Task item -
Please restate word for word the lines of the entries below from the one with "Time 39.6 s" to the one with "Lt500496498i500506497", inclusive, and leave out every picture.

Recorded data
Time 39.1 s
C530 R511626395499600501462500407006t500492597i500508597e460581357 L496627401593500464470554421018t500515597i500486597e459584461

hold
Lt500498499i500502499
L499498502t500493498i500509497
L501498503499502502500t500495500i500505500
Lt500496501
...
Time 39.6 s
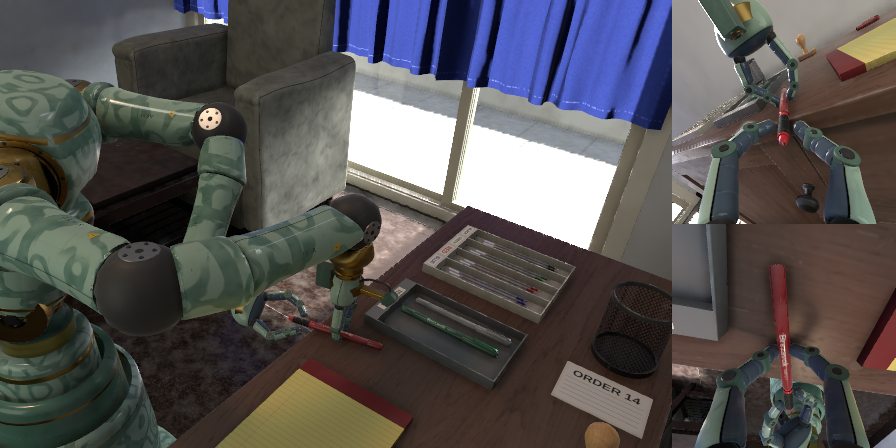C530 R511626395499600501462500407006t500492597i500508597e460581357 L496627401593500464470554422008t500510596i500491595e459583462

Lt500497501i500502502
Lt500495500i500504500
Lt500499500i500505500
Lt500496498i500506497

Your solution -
Time 39.6 s
C530 R511626395499600501462500407006t500492597i500508597e460581357 L496627401593500464470554422008t500510596i500491595e459583462

Lt500497501i500502502
Lt500495500i500504500
Lt500499500i500505500
Lt500496498i500506497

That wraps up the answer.